She always made it a point to have an upright piano in the house, even though my
father hated it. Church was very important growing up. I was in the choir and kind of
loved sitting at her feet. That was her downtime. She was a nurse really by trade and
teacher and worked three jobs and would just come home and play and sing.
She and her sisters had a trio. For me growing up, I think, that was really
profound. Musically, I didn’t really get started with my formal training until that time. I
really honestly dreamed of being in Westside Story. Secretly I wanted to be Anita. I
wanted to be her character that was me. But, really you have to tell everybody you’re
going to be Maria because that was way more digestible for at least parents and the
outside world. I also thought I was going to be Aldonza, Dulcinea in Man of La Mancha.

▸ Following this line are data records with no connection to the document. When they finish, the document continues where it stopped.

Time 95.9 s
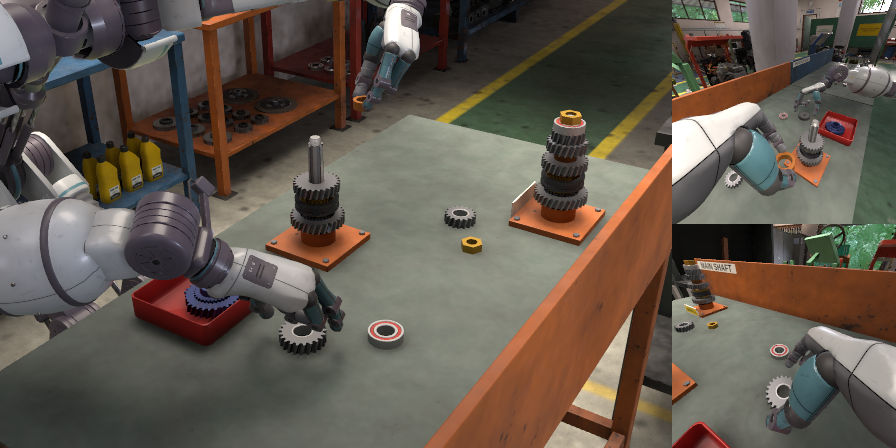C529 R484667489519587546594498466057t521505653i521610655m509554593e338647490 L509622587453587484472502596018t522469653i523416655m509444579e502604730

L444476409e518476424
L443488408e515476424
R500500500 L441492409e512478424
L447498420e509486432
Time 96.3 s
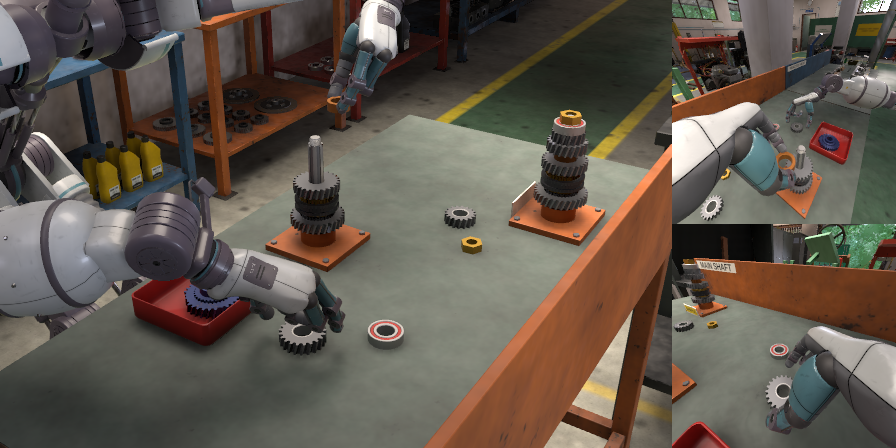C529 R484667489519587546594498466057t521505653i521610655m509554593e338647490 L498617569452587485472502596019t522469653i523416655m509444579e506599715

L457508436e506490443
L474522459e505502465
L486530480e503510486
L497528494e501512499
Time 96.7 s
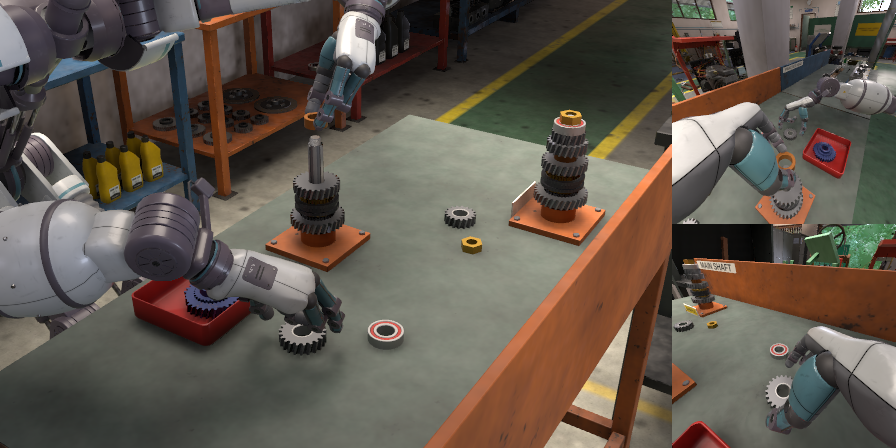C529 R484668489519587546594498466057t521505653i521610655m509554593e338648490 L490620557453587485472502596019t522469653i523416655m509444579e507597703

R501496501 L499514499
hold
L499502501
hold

As a young girl, I think that was a really interesting time before I got into formal
training in band. And then my interest changed, jazz wasn’t really what I — I didn’t
realize the Tin Pan Alley tunes were what you considered jazz at the time. I actually had
a classical background on euphonium which is a tenor tuba. Went to band instead of
chorus. I have three older brothers and a half-brother, who I never lived with.
They would hear the sounds coming from my bedroom and tell me some very
inappropriate things, as brothers do. It was honestly kind of traumatic in a lot of ways.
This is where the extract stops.